I have my shoulder to the wheel,
my nose to the grindstone,
I've put my best foot forward,
I've put my back into it,
I'm gritting my teeth,

Now I find I can't do any work in this position!
The following user(s) said Thank You: Inter-Action, overnite, PaulFH, oliver1950

Please Log in to join the conversation.

More
9 months 2 weeks ago #246726 by overnite
Repco the initials for “Rip Every Poor C**t Off”.

Please Log in to join the conversation.

More
9 months 2 weeks ago #246731 by Lang
Another thing we have to remember is back in the day they had relatively few parts to handle. Models lasted for many years and even decades with often little or only cosmetic changes. Platforms and base engines lasted forever with new body shapes put on top. Dealers had a very limited range - the Holden dealer quite often sold nothing but Holden and if a Falcon appeared in his workshop he would send the mechanic for parts across the road to the Ford dealer who sold nothing but Falcons.

The range of models (not just variations on a base model) now is mind-blowing. Dealers have completely unrelated vehicles, machinery or farm equipment made in 10 different countries. In 1960 a sun-visor was right up there as an extra on your choice of 4 colours FB Holden. Today every car has about 50 possible combinations of ewngines, transmissions, accessories, seats, wheels, trim and paint colours. Even simple earthmoving and farm machinery has huge option ranges.

A modern car has 60% more parts than a 1960 car. Just think of the electronic parts stocking nightmare for everything from a Honda stationary motor to a Ferrari. My wife's electric start self-propelled lawnmower has more operational electrics (not lights etc) than a FB Holden.

The only way they can operate is VIN and Computer.

Just think in 1960 "Sorry I just phoned and the factory does not have a rear door handle for your FB Holden. They say about 3 months wait. We will notify you when one comes in to stock"

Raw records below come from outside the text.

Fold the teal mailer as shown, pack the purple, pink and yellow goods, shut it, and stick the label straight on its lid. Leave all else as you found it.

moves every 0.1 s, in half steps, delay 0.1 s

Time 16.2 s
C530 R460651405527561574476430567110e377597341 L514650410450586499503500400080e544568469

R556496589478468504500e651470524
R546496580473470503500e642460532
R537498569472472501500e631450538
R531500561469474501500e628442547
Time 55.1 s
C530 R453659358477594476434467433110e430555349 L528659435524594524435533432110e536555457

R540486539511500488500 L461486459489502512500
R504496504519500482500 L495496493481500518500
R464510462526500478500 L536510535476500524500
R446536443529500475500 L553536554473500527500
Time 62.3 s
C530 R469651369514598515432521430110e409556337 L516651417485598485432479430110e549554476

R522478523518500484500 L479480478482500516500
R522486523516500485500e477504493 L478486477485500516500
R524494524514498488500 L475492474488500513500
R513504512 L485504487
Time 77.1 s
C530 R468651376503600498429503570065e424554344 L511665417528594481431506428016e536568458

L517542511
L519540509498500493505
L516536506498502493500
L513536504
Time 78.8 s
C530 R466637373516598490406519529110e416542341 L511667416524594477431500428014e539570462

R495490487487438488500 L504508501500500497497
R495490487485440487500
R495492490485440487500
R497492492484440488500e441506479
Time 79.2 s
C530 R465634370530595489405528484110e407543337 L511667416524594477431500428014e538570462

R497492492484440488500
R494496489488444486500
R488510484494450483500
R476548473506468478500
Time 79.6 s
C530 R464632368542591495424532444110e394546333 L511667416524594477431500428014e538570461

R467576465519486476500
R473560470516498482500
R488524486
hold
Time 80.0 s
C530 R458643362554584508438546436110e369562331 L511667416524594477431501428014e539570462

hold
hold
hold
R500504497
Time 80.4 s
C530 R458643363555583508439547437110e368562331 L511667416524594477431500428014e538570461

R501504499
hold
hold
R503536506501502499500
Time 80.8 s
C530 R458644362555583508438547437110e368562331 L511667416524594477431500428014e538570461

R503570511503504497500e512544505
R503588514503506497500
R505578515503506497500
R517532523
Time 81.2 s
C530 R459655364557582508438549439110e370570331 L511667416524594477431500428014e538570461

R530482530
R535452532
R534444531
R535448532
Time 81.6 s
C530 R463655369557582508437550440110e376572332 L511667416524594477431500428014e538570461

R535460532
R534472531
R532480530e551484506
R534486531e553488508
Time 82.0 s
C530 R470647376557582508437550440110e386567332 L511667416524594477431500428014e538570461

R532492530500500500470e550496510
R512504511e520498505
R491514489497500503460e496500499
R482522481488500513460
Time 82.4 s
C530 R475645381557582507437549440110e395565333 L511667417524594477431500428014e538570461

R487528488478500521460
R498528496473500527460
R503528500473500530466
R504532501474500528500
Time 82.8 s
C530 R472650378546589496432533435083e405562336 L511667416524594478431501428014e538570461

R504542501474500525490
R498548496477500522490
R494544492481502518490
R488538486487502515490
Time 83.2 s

2023 "We do not have a back door handle for your Corolla and the factory are nil-stock but I see the Toyota dealer in Alice Springs has two in stock. Should be here on Thursday"

I think time has passed the old blokes by and I defy any parts bloke today, no matter how good, to have 75% of the numbers for his area of responsibility stored in his brain as his father could do back in the day. The days of "We don't have a clutch plate for your Chev blitz but a Holden plate is identical" are dead and gone.
The following user(s) said Thank You: PaulFH, asw120, wee-allis, Zuffen

Please Log in to join the conversation.

More
9 months 2 weeks ago #246732 by hayseed
Blackwoods are still about & still are hard to deal with..!!
Which I don't understand, as they're Owned By Wesfarmers..! If they gave It the same attention they Give Bunnings & Officeworks they'd turn It into another juggernaut..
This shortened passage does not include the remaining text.